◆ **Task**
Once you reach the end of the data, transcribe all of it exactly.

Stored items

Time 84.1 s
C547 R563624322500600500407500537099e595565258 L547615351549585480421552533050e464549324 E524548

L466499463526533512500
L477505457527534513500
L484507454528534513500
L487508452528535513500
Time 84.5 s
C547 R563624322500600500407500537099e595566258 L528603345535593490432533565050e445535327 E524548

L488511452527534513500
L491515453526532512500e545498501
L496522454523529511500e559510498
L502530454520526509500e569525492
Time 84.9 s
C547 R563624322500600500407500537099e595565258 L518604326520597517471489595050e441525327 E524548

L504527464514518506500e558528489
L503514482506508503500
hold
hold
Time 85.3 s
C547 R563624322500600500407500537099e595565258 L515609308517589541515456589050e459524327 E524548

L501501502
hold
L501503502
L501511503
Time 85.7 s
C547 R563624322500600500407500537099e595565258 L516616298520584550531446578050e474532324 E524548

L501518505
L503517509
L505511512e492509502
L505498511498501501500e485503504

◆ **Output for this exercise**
Time 84.1 s
C547 R563624322500600500407500537099e595565258 L547615351549585480421552533050e464549324 E524548

L466499463526533512500
L477505457527534513500
L484507454528534513500
L487508452528535513500
Time 84.5 s
C547 R563624322500600500407500537099e595566258 L528603345535593490432533565050e445535327 E524548

L488511452527534513500
L491515453526532512500e545498501
L496522454523529511500e559510498
L502530454520526509500e569525492
Time 84.9 s
C547 R563624322500600500407500537099e595565258 L518604326520597517471489595050e441525327 E524548

L504527464514518506500e558528489
L503514482506508503500
hold
hold
Time 85.3 s
C547 R563624322500600500407500537099e595565258 L515609308517589541515456589050e459524327 E524548

L501501502
hold
L501503502
L501511503
Time 85.7 s
C547 R563624322500600500407500537099e595565258 L516616298520584550531446578050e474532324 E524548

L501518505
L503517509
L505511512e492509502
L505498511498501501500e485503504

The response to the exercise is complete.